My memory of the dinner party is not precisely first person, but a bit above myself and off to the right, in a place most often occupied by the Angel of the backstory, who most often sits quietly on her hands and waits to speak until spoken to.
[She’s here with me now in the bath as I type this with my thumbs, a latte that isn’t exactly about napkins or Bitty or dinner, but more about her and the things she has to say.]
At dinner, she spurred bits and fragments of irrelevant soliloquy until my person gently interrupted her and said,
“She asked about Bitty.”
And eventually I got to the part about Bitty sleeping on my chest in the sleepless nights of the darkest winter. Bitty who insisted that we rest, whose body held the shards of me that had had a gauntlet of a year, and day of decisions, and week from hell, and fall of terror. Bitty who knew that I could not answer her questions, so she kept them to herself. And when I woke in the night and opened my phone to check the lab reports - both for reassurance that he was still alive and confirmation that he was still marginally in the same condition in which I left him, she simply stood and circled my bones, emphatically replacing herself on top of me.
She did not mother or patronize. She did not ask or yell. She never cried or had opinions on the matter.
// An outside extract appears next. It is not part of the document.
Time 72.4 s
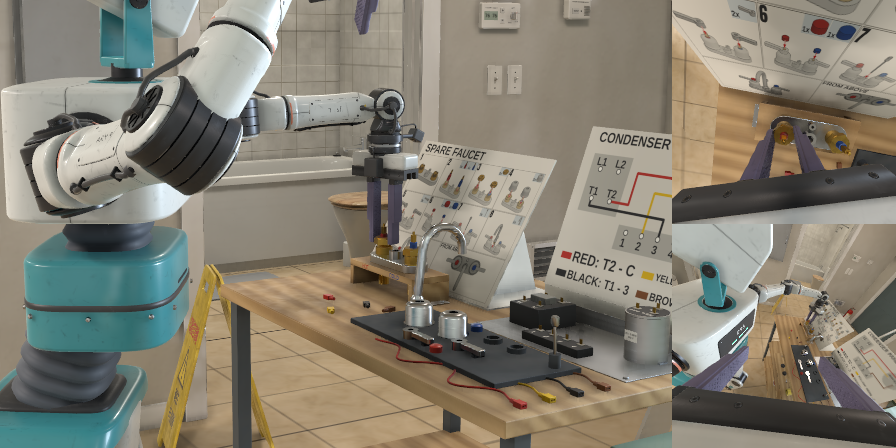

In the morning she let me go, and at night she helped stave off the demons that conflate trauma with intuition and seed nightmares and flashbacks.
Bitty is my place of refuge, you see?
How can I do her justice with a simple sentence or haiku?
I cannot. Not in my house, not at my table. At my table the unfiltered complexity of the full truth is served between unlikely courses, atop linens who each have their own history to hold.
And you? You dear reader get the slightly more refined retelling - a meandering quad shot macchiato of lyricism and trauma, rolled together like aloo gobi and chocolate zucchini cake.
Thanks for reading,
K
Beautiful. Bitty was meant to be with you in stillness and comfort as you were meant for her with love and stability.